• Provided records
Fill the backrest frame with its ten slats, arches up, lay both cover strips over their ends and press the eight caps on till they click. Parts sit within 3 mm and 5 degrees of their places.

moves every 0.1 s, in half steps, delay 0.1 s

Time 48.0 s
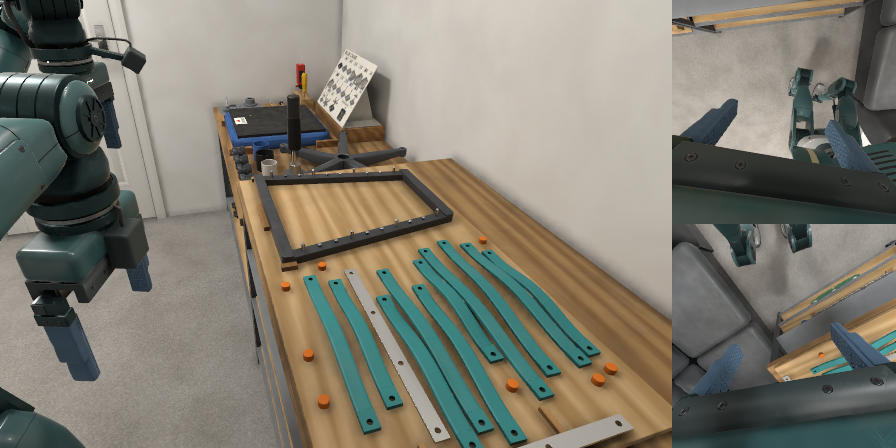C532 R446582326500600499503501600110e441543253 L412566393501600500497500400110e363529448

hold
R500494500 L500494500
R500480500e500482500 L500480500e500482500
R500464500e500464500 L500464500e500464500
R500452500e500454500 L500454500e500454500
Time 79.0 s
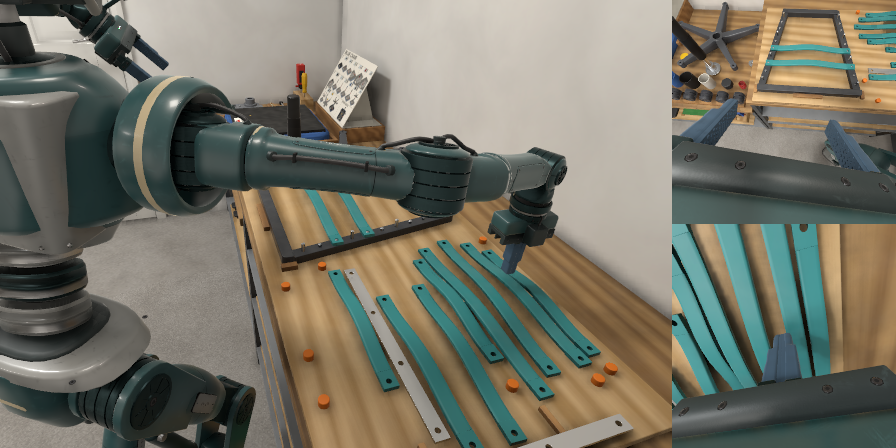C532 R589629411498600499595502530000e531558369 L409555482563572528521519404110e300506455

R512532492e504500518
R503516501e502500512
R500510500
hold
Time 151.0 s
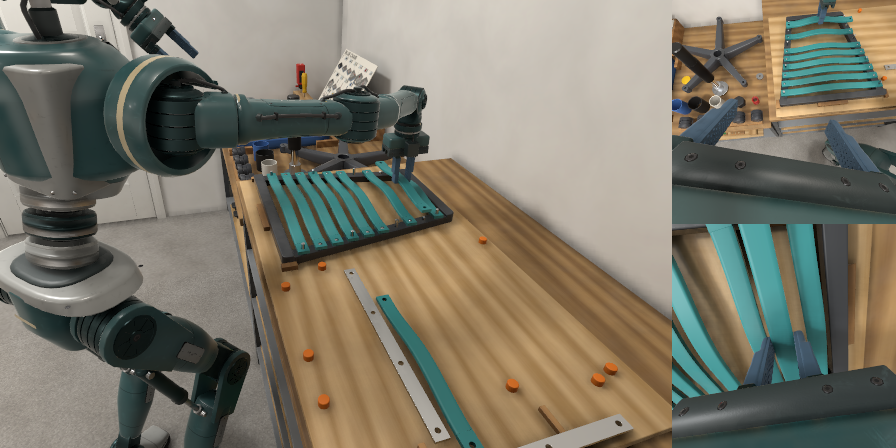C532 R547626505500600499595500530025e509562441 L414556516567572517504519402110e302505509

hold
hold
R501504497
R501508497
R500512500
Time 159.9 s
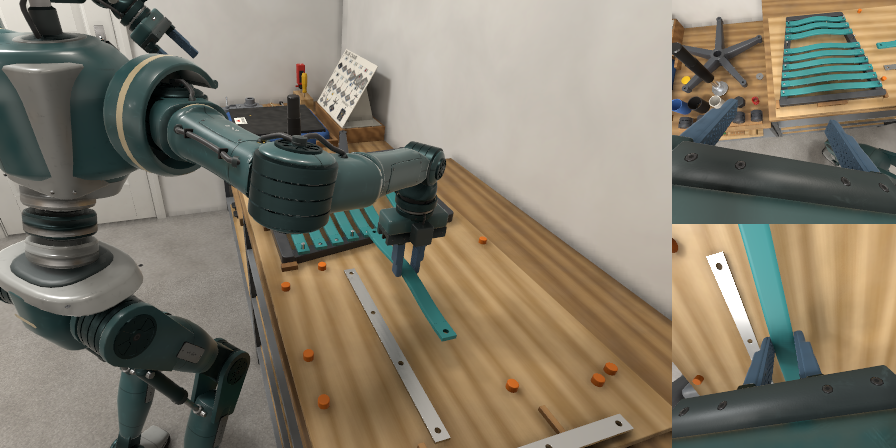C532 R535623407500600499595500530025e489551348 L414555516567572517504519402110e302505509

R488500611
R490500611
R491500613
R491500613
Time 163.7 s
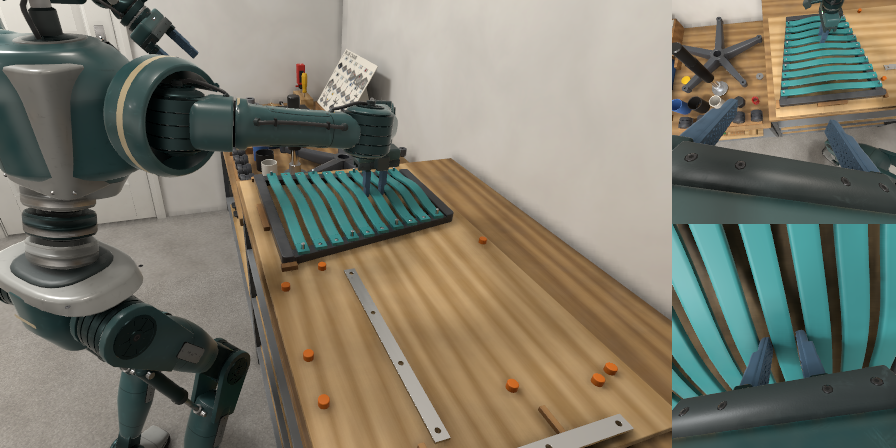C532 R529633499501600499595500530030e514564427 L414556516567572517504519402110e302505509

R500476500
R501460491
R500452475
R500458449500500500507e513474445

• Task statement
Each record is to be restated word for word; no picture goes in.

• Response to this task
Fill the backrest frame with its ten slats, arches up, lay both cover strips over their ends and press the eight caps on till they click. Parts sit within 3 mm and 5 degrees of their places.

moves every 0.1 s, in half steps, delay 0.1 s

Time 48.0 s
C532 R446582326500600499503501600110e441543253 L412566393501600500497500400110e363529448

hold
R500494500 L500494500
R500480500e500482500 L500480500e500482500
R500464500e500464500 L500464500e500464500
R500452500e500454500 L500454500e500454500
Time 79.0 s
C532 R589629411498600499595502530000e531558369 L409555482563572528521519404110e300506455

R512532492e504500518
R503516501e502500512
R500510500
hold
Time 151.0 s
C532 R547626505500600499595500530025e509562441 L414556516567572517504519402110e302505509

hold
hold
R501504497
R501508497
R500512500
Time 159.9 s
C532 R535623407500600499595500530025e489551348 L414555516567572517504519402110e302505509

R488500611
R490500611
R491500613
R491500613
Time 163.7 s
C532 R529633499501600499595500530030e514564427 L414556516567572517504519402110e302505509

R500476500
R501460491
R500452475
R500458449500500500507e513474445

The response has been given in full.